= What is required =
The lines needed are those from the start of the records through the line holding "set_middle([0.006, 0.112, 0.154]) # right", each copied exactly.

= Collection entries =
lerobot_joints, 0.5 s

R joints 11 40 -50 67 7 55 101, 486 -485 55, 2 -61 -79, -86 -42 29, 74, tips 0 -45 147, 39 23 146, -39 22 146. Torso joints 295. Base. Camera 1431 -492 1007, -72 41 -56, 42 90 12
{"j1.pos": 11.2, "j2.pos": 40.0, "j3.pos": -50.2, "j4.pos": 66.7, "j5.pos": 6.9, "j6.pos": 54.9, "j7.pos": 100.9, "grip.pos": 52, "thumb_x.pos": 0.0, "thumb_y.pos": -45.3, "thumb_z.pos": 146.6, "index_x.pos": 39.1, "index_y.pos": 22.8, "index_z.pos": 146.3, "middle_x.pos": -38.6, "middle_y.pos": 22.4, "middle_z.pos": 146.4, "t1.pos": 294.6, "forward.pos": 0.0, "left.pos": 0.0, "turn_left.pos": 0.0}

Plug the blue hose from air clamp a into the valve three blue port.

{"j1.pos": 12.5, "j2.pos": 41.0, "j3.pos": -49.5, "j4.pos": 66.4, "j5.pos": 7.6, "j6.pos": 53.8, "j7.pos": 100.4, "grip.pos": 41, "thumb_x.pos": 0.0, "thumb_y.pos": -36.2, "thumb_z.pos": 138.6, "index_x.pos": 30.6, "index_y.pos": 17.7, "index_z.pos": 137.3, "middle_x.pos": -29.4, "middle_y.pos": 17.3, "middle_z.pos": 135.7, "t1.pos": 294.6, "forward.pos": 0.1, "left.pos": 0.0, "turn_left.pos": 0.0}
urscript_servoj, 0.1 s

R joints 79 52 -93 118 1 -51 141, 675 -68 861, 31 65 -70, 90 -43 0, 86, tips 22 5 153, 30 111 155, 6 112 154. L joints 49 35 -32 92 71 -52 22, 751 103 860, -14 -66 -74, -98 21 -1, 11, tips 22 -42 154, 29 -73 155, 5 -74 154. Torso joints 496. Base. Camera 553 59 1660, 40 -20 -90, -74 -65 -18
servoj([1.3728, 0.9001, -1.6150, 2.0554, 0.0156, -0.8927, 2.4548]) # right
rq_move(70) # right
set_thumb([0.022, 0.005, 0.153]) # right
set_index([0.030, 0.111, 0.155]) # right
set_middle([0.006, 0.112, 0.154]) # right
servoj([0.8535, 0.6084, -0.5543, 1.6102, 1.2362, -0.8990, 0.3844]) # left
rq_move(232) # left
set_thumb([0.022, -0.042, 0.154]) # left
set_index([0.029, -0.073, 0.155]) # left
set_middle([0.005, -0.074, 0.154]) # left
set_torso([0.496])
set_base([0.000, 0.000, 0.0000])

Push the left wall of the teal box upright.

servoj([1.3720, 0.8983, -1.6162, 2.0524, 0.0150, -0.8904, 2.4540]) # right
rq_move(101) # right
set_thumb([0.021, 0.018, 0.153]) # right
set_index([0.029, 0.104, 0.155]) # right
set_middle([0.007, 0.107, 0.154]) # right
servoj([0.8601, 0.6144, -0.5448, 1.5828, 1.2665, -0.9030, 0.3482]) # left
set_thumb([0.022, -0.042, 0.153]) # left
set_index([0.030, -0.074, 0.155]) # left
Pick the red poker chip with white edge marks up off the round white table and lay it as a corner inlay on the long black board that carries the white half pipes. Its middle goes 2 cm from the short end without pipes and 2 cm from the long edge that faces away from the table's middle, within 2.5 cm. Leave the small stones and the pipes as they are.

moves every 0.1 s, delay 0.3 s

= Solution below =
lerobot_joints, 0.5 s

R joints 11 40 -50 67 7 55 101, 486 -485 55, 2 -61 -79, -86 -42 29, 74, tips 0 -45 147, 39 23 146, -39 22 146. Torso joints 295. Base. Camera 1431 -492 1007, -72 41 -56, 42 90 12
{"j1.pos": 11.2, "j2.pos": 40.0, "j3.pos": -50.2, "j4.pos": 66.7, "j5.pos": 6.9, "j6.pos": 54.9, "j7.pos": 100.9, "grip.pos": 52, "thumb_x.pos": 0.0, "thumb_y.pos": -45.3, "thumb_z.pos": 146.6, "index_x.pos": 39.1, "index_y.pos": 22.8, "index_z.pos": 146.3, "middle_x.pos": -38.6, "middle_y.pos": 22.4, "middle_z.pos": 146.4, "t1.pos": 294.6, "forward.pos": 0.0, "left.pos": 0.0, "turn_left.pos": 0.0}

Plug the blue hose from air clamp a into the valve three blue port.

{"j1.pos": 12.5, "j2.pos": 41.0, "j3.pos": -49.5, "j4.pos": 66.4, "j5.pos": 7.6, "j6.pos": 53.8, "j7.pos": 100.4, "grip.pos": 41, "thumb_x.pos": 0.0, "thumb_y.pos": -36.2, "thumb_z.pos": 138.6, "index_x.pos": 30.6, "index_y.pos": 17.7, "index_z.pos": 137.3, "middle_x.pos": -29.4, "middle_y.pos": 17.3, "middle_z.pos": 135.7, "t1.pos": 294.6, "forward.pos": 0.1, "left.pos": 0.0, "turn_left.pos": 0.0}
urscript_servoj, 0.1 s

R joints 79 52 -93 118 1 -51 141, 675 -68 861, 31 65 -70, 90 -43 0, 86, tips 22 5 153, 30 111 155, 6 112 154. L joints 49 35 -32 92 71 -52 22, 751 103 860, -14 -66 -74, -98 21 -1, 11, tips 22 -42 154, 29 -73 155, 5 -74 154. Torso joints 496. Base. Camera 553 59 1660, 40 -20 -90, -74 -65 -18
servoj([1.3728, 0.9001, -1.6150, 2.0554, 0.0156, -0.8927, 2.4548]) # right
rq_move(70) # right
set_thumb([0.022, 0.005, 0.153]) # right
set_index([0.030, 0.111, 0.155]) # right
set_middle([0.006, 0.112, 0.154]) # right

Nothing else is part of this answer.